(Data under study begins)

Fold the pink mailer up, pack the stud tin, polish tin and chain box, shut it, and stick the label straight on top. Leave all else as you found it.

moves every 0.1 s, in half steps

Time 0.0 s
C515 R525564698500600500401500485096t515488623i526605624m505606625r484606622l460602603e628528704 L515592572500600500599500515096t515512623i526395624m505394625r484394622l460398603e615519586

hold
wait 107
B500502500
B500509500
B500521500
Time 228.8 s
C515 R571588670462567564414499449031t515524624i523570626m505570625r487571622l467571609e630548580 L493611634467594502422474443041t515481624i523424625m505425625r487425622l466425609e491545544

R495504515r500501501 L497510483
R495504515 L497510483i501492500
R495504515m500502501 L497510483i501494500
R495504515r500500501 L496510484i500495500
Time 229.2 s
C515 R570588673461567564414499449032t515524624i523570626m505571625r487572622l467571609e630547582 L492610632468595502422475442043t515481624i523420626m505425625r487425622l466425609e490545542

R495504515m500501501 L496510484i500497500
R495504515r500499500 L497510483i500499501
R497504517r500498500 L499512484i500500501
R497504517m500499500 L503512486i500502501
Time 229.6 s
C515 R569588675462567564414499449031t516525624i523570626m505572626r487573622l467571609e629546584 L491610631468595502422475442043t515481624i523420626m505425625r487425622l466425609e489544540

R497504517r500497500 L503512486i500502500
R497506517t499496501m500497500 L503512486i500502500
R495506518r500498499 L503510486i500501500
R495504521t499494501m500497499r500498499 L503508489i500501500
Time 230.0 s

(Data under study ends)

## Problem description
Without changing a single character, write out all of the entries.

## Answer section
Fold the pink mailer up, pack the stud tin, polish tin and chain box, shut it, and stick the label straight on top. Leave all else as you found it.

moves every 0.1 s, in half steps

Time 0.0 s
C515 R525564698500600500401500485096t515488623i526605624m505606625r484606622l460602603e628528704 L515592572500600500599500515096t515512623i526395624m505394625r484394622l460398603e615519586

hold
wait 107
B500502500
B500509500
B500521500
Time 228.8 s
C515 R571588670462567564414499449031t515524624i523570626m505570625r487571622l467571609e630548580 L493611634467594502422474443041t515481624i523424625m505425625r487425622l466425609e491545544

R495504515r500501501 L497510483
R495504515 L497510483i501492500
R495504515m500502501 L497510483i501494500
R495504515r500500501 L496510484i500495500
Time 229.2 s
C515 R570588673461567564414499449032t515524624i523570626m505571625r487572622l467571609e630547582 L492610632468595502422475442043t515481624i523420626m505425625r487425622l466425609e490545542

R495504515m500501501 L496510484i500497500
R495504515r500499500 L497510483i500499501
R497504517r500498500 L499512484i500500501
R497504517m500499500 L503512486i500502501
Time 229.6 s
C515 R569588675462567564414499449031t516525624i523570626m505572626r487573622l467571609e629546584 L491610631468595502422475442043t515481624i523420626m505425625r487425622l466425609e489544540

R497504517r500497500 L503512486i500502500
R497506517t499496501m500497500 L503512486i500502500
R495506518r500498499 L503510486i500501500
R495504521t499494501m500497499r500498499 L503508489i500501500
Time 230.0 s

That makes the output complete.